Apple has launched iOS 16.7.12 and iPadOS 16.7.12 on September 15, 2025, delivering crucial safety updates to older-generation units.
The patches deal with a zero-day flaw within the ImageIO framework that would permit an attacker to execute arbitrary code by engaging a person to course of a malicious picture file.
Apple confirms consciousness of a classy exploit concentrating on particular people, underscoring the significance of instant set up.
Key Takeaways1. iOS/iPadOS 16.7.12 fixes CVE-2025-43300, an ImageIO zero-day.2. Malicious pictures enabled arbitrary code execution in focused assaults.3. Replace iPhone 8/X and early iPads now.
Out-of-Bounds Write in ImageIO (CVE-2025-43300)
The replace resolves CVE-2025-43300, an out-of-bounds write problem within the ImageIO part current on iPhone 8, iPhone 8 Plus, iPhone X, iPad fifth era, iPad Professional 9.7-inch, and iPad Professional 12.9-inch 1st era.
This vulnerability arises when ImageIO fails to appropriately validate picture file boundaries, probably resulting in reminiscence corruption. By sending a specifically crafted picture by way of e mail, net hyperlink, or messaging app, an attacker might set off the flaw and achieve code execution privileges on the kernel stage.
Apple mitigated this danger by improved bounds checking, successfully sanitizing picture metadata and validating buffer lengths earlier than processing.
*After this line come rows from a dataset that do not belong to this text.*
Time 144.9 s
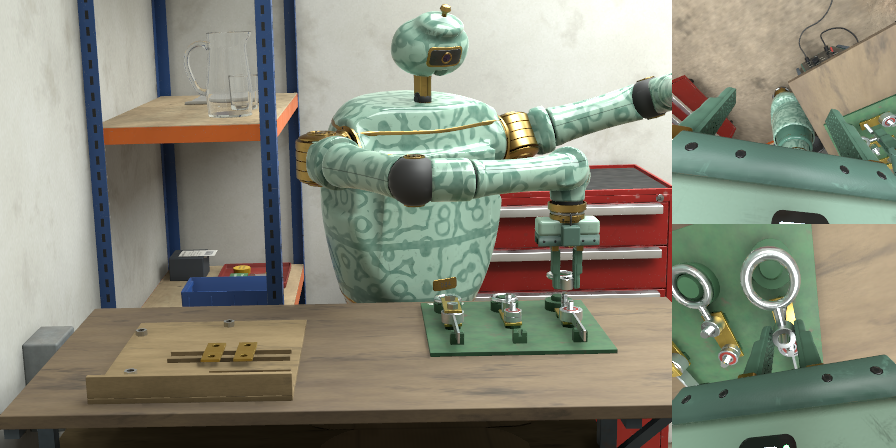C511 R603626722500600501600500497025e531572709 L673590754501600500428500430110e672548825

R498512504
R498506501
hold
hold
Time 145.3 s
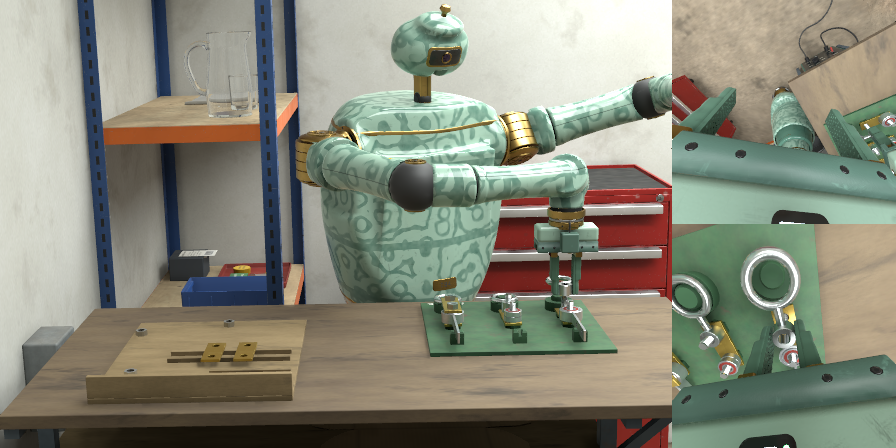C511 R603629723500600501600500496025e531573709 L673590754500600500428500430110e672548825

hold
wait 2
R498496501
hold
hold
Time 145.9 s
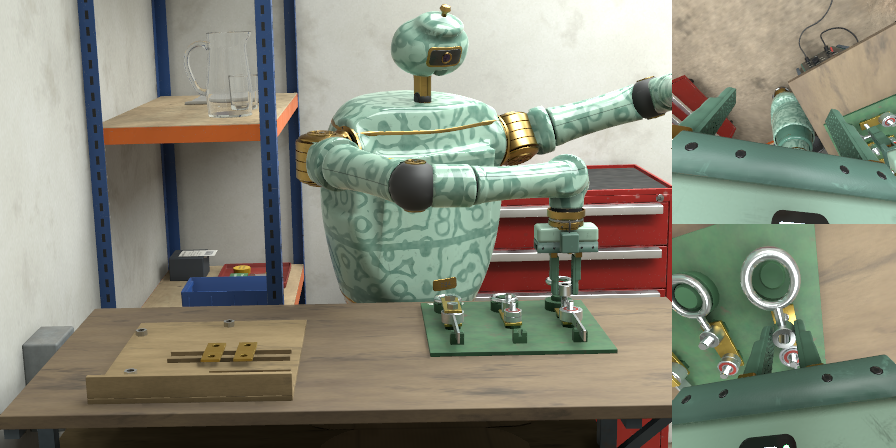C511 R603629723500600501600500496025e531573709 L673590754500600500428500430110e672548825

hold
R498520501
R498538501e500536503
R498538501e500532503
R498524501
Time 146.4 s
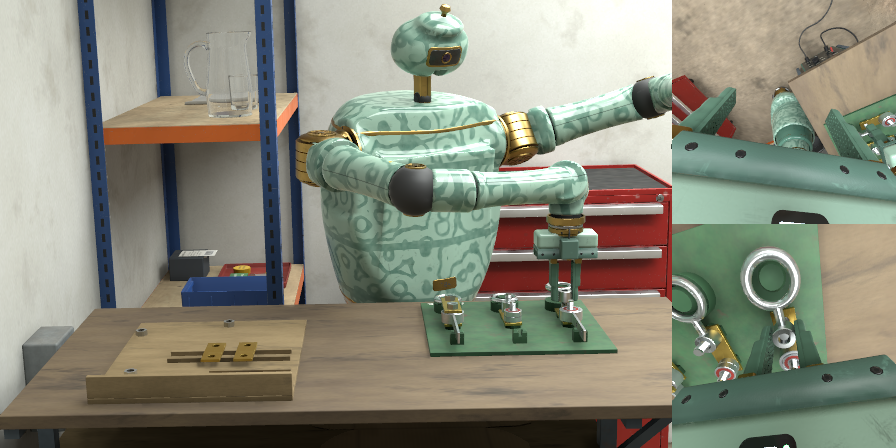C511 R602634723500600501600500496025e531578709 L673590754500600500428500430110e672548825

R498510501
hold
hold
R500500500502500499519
The exploit’s sophistication suggests use in extremely focused assaults, the place menace actors ship malicious payloads by legit communication channels.
As a result of this vulnerability impacts units not eligible for full iOS 17 help, Apple’s backporting of the patch to iOS 16.7.12 and iPadOS 16.7.12 demonstrates its dedication to securing older {hardware}.
Danger FactorsDetailsAffected ProductsiPhone 8, iPhone 8 Plus, iPhone X, iPad fifth era, iPad Professional 9.7-inch, iPad Professional 12.9-inch (1st gen)ImpactArbitrary code executionExploit PrerequisitesProcessing a maliciously crafted picture file (person interplay required)CVSS 3.1 Score8.8 (Excessive)
Apple’s Safety Replace
For iOS 16.7.12 and iPadOS 16.7.12, the main target stays on stopping malicious picture processing assaults that would compromise system integrity.
Customers are urged to replace their units promptly. To put in iOS 16.7.12 or iPadOS 16.7.12, navigate to Settings > Normal > Software program Replace, then observe the on-screen directions.
Directors managing a number of units might deploy the replace by way of cellular machine administration (MDM) options.
Apple additionally reminds clients that third-party software program references are supplied with out endorsement, and customers ought to seek the advice of respective distributors for non-Apple merchandise.
Safety professionals can evaluate the Apple Product Safety web page for basic steerage and greatest practices.
By proactively issuing this patch, Apple safeguards legacy units in opposition to energetic zero-day threats, guaranteeing that even older {hardware} stays resilient in opposition to evolving assault strategies.
Discover this Story Fascinating! Comply with us on Google Information, LinkedIn, and X to Get Extra Prompt Updates.